The peoples living in this corner of the world have fallen under several ruling empires and dominant religions over the centuries. There were various tribes in this area. There was an ancient Israel and then an ancient Judea which fell under a Persian empire. This was followed by a period of Greek rule which arrived with Alexander around 300 BCE. The Roman empire followed about 200 years later. Around 300 CE the Roman empire became Christian. A series of Muslim empires took over beginning around 800 CE immediately after the emergence of Islam. The last of these was the Ottoman Turkish empire. At the end of World War I in 1918, the Treaty of Versailles formalised the ending of four great empires: Hapsburg; Hohenzollern; Romanov; and Ottoman.[1] [2]

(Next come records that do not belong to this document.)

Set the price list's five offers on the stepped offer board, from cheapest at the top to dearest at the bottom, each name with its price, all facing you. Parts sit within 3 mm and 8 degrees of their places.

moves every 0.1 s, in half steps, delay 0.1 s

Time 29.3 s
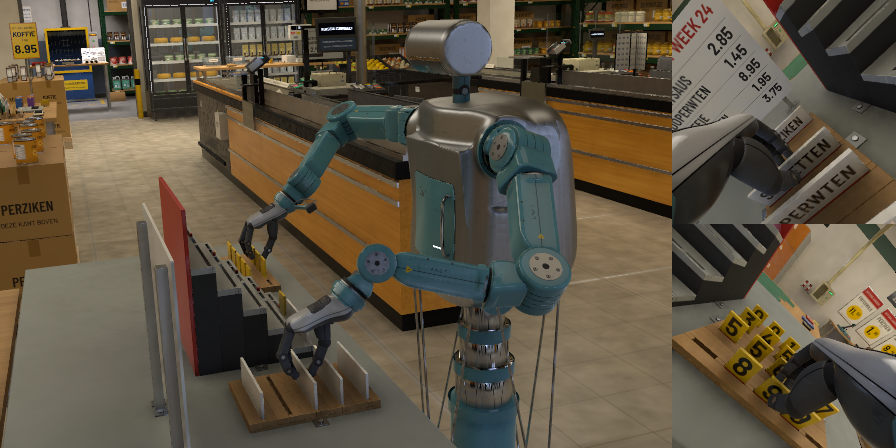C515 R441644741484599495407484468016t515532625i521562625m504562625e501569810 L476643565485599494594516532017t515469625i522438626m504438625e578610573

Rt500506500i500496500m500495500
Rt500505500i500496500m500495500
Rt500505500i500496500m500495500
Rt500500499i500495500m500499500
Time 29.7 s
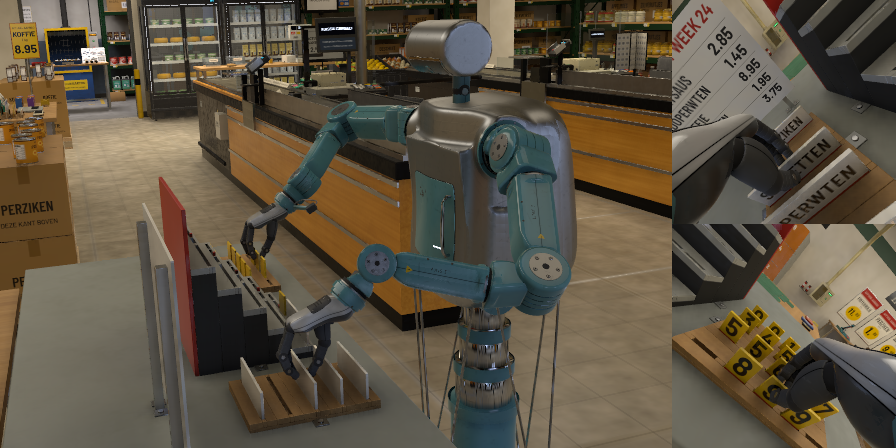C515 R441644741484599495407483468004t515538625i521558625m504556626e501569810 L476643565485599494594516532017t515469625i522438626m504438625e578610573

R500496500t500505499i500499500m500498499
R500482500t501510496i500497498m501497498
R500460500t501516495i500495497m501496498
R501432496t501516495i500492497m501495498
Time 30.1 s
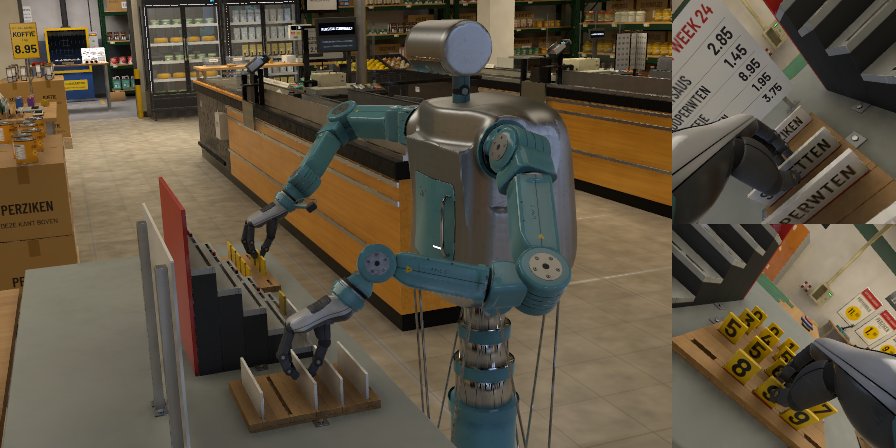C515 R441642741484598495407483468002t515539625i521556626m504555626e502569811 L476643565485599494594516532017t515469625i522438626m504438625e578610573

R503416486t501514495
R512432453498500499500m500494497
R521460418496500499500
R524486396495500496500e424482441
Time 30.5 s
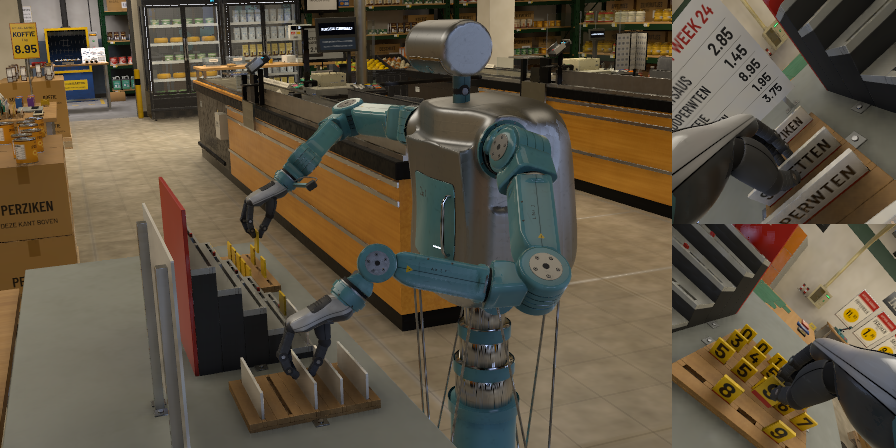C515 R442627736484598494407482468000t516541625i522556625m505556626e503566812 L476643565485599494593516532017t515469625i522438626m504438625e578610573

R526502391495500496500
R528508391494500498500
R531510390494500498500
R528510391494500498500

Under the League of Nations at the end of WWI, Britain was given a “mandate” to administer the territory of Palestine as a “protectorate”.[3] This changed with the end of World War II when Britain relinquished the mandate and the UN, successor to the League of Nations, inherited the British mandate. Views on subsequent events remain controversial.

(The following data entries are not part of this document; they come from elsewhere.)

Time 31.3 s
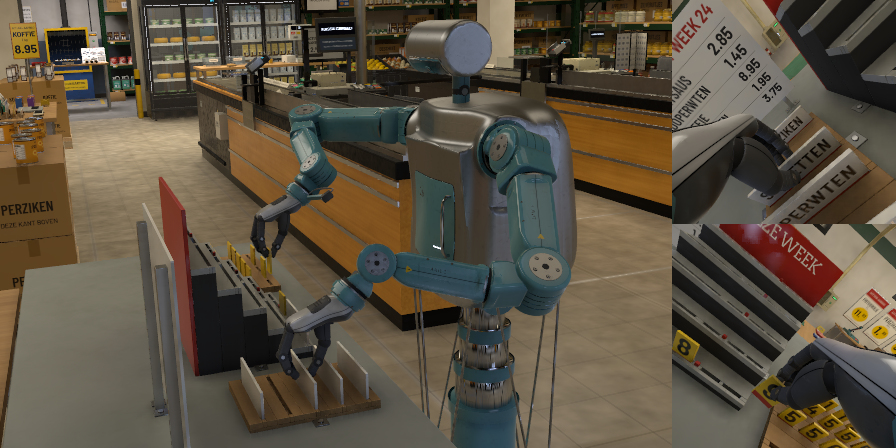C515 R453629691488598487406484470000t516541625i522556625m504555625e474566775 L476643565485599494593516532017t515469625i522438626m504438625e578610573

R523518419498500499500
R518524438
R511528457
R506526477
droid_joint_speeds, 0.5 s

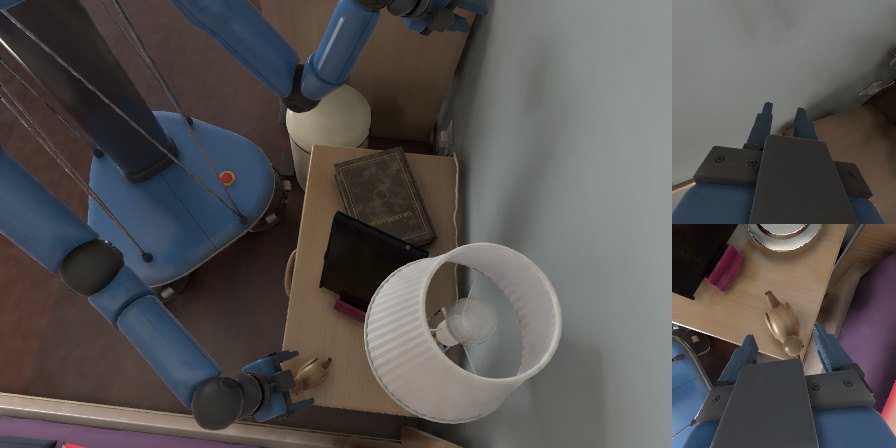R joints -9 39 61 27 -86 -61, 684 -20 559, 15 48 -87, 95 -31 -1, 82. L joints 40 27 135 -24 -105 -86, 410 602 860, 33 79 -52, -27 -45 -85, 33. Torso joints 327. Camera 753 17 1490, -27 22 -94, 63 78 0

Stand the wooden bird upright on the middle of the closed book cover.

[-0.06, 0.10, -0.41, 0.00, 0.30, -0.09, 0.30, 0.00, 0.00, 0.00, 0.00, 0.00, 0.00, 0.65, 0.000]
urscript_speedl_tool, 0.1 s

Late in 1947, the General Assembly of the UN approved dividing of Palestine into Jewish and Palestinian States. In spring 1948, the British withdrew. The Palestinians rejected the UN plan which gave a smaller Jewish population more than half the land. Armed conflict followed. With the help of arms from Czechoslovakia in the then Soviet Union, the Jews and their army survived, took territory and in May 1948 proclaimed an Israeli State.[4] In late 1949, the UN created its Relief and Works Agency for Palestine Refugees in the Near East, UNRWA. A condition for the acceptance of UNRWA was that the Palestinians would be allowed to return to their homeland as set out in General Assembly resolution 194 III of 11 December 1948.[5] 

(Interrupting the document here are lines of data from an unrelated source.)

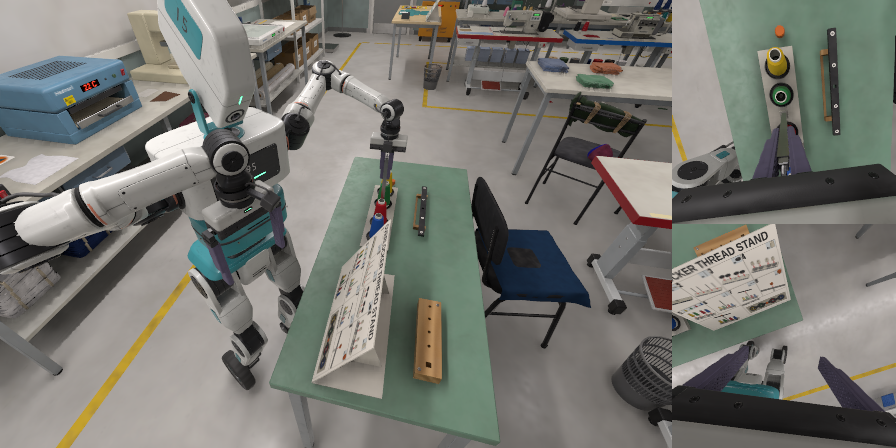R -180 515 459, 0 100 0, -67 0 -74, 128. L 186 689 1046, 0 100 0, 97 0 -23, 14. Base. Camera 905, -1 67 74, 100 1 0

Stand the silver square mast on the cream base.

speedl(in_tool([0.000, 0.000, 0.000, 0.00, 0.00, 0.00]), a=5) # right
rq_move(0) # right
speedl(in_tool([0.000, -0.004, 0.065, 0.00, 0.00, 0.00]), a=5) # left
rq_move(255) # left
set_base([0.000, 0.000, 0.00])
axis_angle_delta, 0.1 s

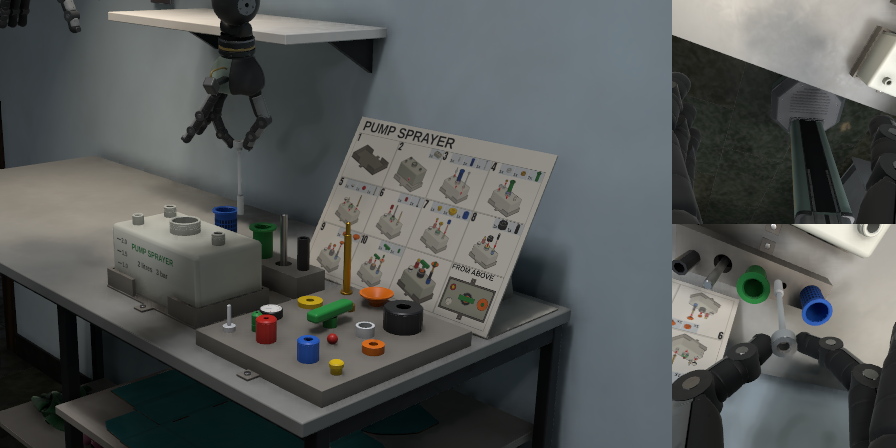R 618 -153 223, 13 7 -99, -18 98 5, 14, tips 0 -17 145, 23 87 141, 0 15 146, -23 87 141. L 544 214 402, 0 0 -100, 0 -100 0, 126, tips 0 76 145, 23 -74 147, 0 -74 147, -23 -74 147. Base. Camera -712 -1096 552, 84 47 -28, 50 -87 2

Over the years since 1948, the UN has been able to define, for practical international political purposes, who are refugees. UNRWA's operational definition recognizes Palestine refugees as persons whose normal place of residence was Palestine between June 1946 and May 1948, who lost both their homes and means of livelihood as a result of the 1948 Arab-Israeli conflict. UNRWA's definition of a refugee also covers the descendants of persons who became refugees in 1948. [6] UNRWA's services are available to all those living in its area of operations who meet this definition, who are registered with the Agency and who need assistance. According to the definition, the Palestinian refugee population is the largest and longest lasting refugee population. Part of that population lives in the territory invaded by Israel in January 2009.

Following an Arab Israeli six days war of 1967, the General Assembly allowed UNRWA to extend essential services to a new wave of refugees, but the formal mandate was not changed. During the 1987 uprising or intifada of Palestinians in the Occupied Territories, the UN General Assembly authorised a modest “passive protection” component to UNRWA’s work that led to a legal aid arrangement and human rights monitors.

Following the 1993 Declaration of Principles on Palestinian Self Rule in the Occupied Territories, UNRWA began a “peace implementation program” with projects to improve education and health facilities, to construct emergency housing, and other infrastructure, and to provide small business loans. The 2000 collapse of the peace process and subsequent cycle of terrorist attacks and harsh military responses make protection of refugees impossible.

The invasion by Israel in January 2009 and the ongoing forms of conflict in the former Palestine are UN problems and so problems for all of us to resolve. If there is one message from the January conflict around which progressives might agree, it is a call to pressure our several governments to renew their efforts to solve the Palestine refugee situation in the new era of US President Obama.


[1] Marrus, Op. Cit. 1990, 53.

[2] Margaret MacMillan, Paris 1919, New York: Random House, 2003.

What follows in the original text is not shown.